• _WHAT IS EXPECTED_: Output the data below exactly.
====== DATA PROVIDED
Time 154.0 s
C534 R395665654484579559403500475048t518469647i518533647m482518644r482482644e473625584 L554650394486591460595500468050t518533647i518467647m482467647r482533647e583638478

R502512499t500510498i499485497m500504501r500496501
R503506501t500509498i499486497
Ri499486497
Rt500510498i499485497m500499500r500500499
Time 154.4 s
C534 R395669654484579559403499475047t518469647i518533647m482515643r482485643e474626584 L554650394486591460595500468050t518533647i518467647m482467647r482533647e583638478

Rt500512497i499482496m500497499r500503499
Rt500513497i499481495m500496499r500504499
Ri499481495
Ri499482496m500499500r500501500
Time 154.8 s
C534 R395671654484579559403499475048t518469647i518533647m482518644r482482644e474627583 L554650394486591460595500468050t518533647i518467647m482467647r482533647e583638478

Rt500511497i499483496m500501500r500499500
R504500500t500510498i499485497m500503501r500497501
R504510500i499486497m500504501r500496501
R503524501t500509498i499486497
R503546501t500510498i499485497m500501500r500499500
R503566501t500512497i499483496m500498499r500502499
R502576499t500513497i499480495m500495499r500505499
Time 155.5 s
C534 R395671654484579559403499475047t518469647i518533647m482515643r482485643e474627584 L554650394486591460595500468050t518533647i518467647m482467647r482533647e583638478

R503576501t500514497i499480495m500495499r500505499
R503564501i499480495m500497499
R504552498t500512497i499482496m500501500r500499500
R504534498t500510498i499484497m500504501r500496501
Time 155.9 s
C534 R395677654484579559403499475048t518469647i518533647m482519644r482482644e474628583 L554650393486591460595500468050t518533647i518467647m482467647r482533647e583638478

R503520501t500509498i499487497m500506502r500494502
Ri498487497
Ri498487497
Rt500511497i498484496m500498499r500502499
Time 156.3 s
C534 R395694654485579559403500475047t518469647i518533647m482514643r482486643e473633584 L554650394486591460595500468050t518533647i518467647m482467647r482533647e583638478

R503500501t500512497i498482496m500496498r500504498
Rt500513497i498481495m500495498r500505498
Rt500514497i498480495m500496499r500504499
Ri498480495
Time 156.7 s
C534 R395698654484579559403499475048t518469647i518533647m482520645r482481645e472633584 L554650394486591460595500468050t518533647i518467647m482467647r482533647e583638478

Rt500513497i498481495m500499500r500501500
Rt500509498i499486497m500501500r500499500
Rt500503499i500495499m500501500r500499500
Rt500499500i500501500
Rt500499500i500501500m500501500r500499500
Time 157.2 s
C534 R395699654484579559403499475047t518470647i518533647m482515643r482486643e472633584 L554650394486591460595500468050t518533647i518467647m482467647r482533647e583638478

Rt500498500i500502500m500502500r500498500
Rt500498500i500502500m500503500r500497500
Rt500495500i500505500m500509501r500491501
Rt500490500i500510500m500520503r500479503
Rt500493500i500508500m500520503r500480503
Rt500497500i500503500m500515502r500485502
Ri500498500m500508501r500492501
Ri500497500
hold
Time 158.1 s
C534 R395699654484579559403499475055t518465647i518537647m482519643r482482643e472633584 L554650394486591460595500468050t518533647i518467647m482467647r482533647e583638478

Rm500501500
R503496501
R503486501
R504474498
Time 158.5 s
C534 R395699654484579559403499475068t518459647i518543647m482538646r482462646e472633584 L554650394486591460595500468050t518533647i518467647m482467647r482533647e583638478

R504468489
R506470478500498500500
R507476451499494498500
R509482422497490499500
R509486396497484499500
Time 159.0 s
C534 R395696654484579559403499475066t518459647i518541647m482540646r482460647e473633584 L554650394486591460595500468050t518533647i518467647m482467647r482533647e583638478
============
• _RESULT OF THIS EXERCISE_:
Time 154.0 s
C534 R395665654484579559403500475048t518469647i518533647m482518644r482482644e473625584 L554650394486591460595500468050t518533647i518467647m482467647r482533647e583638478

R502512499t500510498i499485497m500504501r500496501
R503506501t500509498i499486497
Ri499486497
Rt500510498i499485497m500499500r500500499
Time 154.4 s
C534 R395669654484579559403499475047t518469647i518533647m482515643r482485643e474626584 L554650394486591460595500468050t518533647i518467647m482467647r482533647e583638478

Rt500512497i499482496m500497499r500503499
Rt500513497i499481495m500496499r500504499
Ri499481495
Ri499482496m500499500r500501500
Time 154.8 s
C534 R395671654484579559403499475048t518469647i518533647m482518644r482482644e474627583 L554650394486591460595500468050t518533647i518467647m482467647r482533647e583638478

Rt500511497i499483496m500501500r500499500
R504500500t500510498i499485497m500503501r500497501
R504510500i499486497m500504501r500496501
R503524501t500509498i499486497
R503546501t500510498i499485497m500501500r500499500
R503566501t500512497i499483496m500498499r500502499
R502576499t500513497i499480495m500495499r500505499
Time 155.5 s
C534 R395671654484579559403499475047t518469647i518533647m482515643r482485643e474627584 L554650394486591460595500468050t518533647i518467647m482467647r482533647e583638478

R503576501t500514497i499480495m500495499r500505499
R503564501i499480495m500497499
R504552498t500512497i499482496m500501500r500499500
R504534498t500510498i499484497m500504501r500496501
Time 155.9 s
C534 R395677654484579559403499475048t518469647i518533647m482519644r482482644e474628583 L554650393486591460595500468050t518533647i518467647m482467647r482533647e583638478

R503520501t500509498i499487497m500506502r500494502
Ri498487497
Ri498487497
Rt500511497i498484496m500498499r500502499
Time 156.3 s
C534 R395694654485579559403500475047t518469647i518533647m482514643r482486643e473633584 L554650394486591460595500468050t518533647i518467647m482467647r482533647e583638478

R503500501t500512497i498482496m500496498r500504498
Rt500513497i498481495m500495498r500505498
Rt500514497i498480495m500496499r500504499
Ri498480495
Time 156.7 s
C534 R395698654484579559403499475048t518469647i518533647m482520645r482481645e472633584 L554650394486591460595500468050t518533647i518467647m482467647r482533647e583638478

Rt500513497i498481495m500499500r500501500
Rt500509498i499486497m500501500r500499500
Rt500503499i500495499m500501500r500499500
Rt500499500i500501500
Rt500499500i500501500m500501500r500499500
Time 157.2 s
C534 R395699654484579559403499475047t518470647i518533647m482515643r482486643e472633584 L554650394486591460595500468050t518533647i518467647m482467647r482533647e583638478

Rt500498500i500502500m500502500r500498500
Rt500498500i500502500m500503500r500497500
Rt500495500i500505500m500509501r500491501
Rt500490500i500510500m500520503r500479503
Rt500493500i500508500m500520503r500480503
Rt500497500i500503500m500515502r500485502
Ri500498500m500508501r500492501
Ri500497500
hold
Time 158.1 s
C534 R395699654484579559403499475055t518465647i518537647m482519643r482482643e472633584 L554650394486591460595500468050t518533647i518467647m482467647r482533647e583638478

Rm500501500
R503496501
R503486501
R504474498
Time 158.5 s
C534 R395699654484579559403499475068t518459647i518543647m482538646r482462646e472633584 L554650394486591460595500468050t518533647i518467647m482467647r482533647e583638478

R504468489
R506470478500498500500
R507476451499494498500
R509482422497490499500
R509486396497484499500
Time 159.0 s
C534 R395696654484579559403499475066t518459647i518541647m482540646r482460647e473633584 L554650394486591460595500468050t518533647i518467647m482467647r482533647e583638478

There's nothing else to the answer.